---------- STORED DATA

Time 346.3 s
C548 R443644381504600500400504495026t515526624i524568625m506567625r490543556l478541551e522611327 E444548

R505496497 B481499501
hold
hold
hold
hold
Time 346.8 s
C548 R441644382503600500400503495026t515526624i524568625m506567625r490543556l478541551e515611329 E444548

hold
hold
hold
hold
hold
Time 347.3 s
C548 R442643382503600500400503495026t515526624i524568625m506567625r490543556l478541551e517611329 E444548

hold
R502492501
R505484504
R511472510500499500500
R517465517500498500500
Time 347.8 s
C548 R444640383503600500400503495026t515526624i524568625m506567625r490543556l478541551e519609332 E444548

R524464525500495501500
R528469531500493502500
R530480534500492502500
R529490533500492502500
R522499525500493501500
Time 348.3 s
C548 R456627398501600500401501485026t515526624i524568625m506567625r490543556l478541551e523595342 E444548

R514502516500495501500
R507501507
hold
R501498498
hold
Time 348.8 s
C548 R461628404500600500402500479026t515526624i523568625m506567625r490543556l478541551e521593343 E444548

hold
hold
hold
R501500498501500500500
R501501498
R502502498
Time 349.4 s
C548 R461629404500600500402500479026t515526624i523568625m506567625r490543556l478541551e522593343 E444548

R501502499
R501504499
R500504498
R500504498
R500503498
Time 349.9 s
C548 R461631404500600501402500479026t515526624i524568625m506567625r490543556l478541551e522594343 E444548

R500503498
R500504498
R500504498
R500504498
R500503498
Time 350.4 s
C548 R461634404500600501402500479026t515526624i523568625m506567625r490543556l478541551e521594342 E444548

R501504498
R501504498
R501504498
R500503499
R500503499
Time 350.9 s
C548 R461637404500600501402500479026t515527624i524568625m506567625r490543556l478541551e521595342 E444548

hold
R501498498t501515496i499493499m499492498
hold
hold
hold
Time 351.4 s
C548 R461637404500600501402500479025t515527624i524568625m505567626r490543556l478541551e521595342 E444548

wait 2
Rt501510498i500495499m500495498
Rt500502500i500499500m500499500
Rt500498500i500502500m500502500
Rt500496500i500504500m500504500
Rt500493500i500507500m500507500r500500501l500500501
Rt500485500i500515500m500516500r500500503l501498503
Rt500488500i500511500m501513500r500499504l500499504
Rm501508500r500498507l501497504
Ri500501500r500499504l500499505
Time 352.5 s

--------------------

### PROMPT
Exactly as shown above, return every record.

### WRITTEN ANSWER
Time 346.3 s
C548 R443644381504600500400504495026t515526624i524568625m506567625r490543556l478541551e522611327 E444548

R505496497 B481499501
hold
hold
hold
hold
Time 346.8 s
C548 R441644382503600500400503495026t515526624i524568625m506567625r490543556l478541551e515611329 E444548

hold
hold
hold
hold
hold
Time 347.3 s
C548 R442643382503600500400503495026t515526624i524568625m506567625r490543556l478541551e517611329 E444548

hold
R502492501
R505484504
R511472510500499500500
R517465517500498500500
Time 347.8 s
C548 R444640383503600500400503495026t515526624i524568625m506567625r490543556l478541551e519609332 E444548

R524464525500495501500
R528469531500493502500
R530480534500492502500
R529490533500492502500
R522499525500493501500
Time 348.3 s
C548 R456627398501600500401501485026t515526624i524568625m506567625r490543556l478541551e523595342 E444548

R514502516500495501500
R507501507
hold
R501498498
hold
Time 348.8 s
C548 R461628404500600500402500479026t515526624i523568625m506567625r490543556l478541551e521593343 E444548

hold
hold
hold
R501500498501500500500
R501501498
R502502498
Time 349.4 s
C548 R461629404500600500402500479026t515526624i523568625m506567625r490543556l478541551e522593343 E444548

R501502499
R501504499
R500504498
R500504498
R500503498
Time 349.9 s
C548 R461631404500600501402500479026t515526624i524568625m506567625r490543556l478541551e522594343 E444548

R500503498
R500504498
R500504498
R500504498
R500503498
Time 350.4 s
C548 R461634404500600501402500479026t515526624i523568625m506567625r490543556l478541551e521594342 E444548

R501504498
R501504498
R501504498
R500503499
R500503499
Time 350.9 s
C548 R461637404500600501402500479026t515527624i524568625m506567625r490543556l478541551e521595342 E444548

hold
R501498498t501515496i499493499m499492498
hold
hold
hold
Time 351.4 s
C548 R461637404500600501402500479025t515527624i524568625m505567626r490543556l478541551e521595342 E444548

wait 2
Rt501510498i500495499m500495498
Rt500502500i500499500m500499500
Rt500498500i500502500m500502500
Rt500496500i500504500m500504500
Rt500493500i500507500m500507500r500500501l500500501
Rt500485500i500515500m500516500r500500503l501498503
Rt500488500i500511500m501513500r500499504l500499504
Rm501508500r500498507l501497504
Ri500501500r500499504l500499505
Time 352.5 s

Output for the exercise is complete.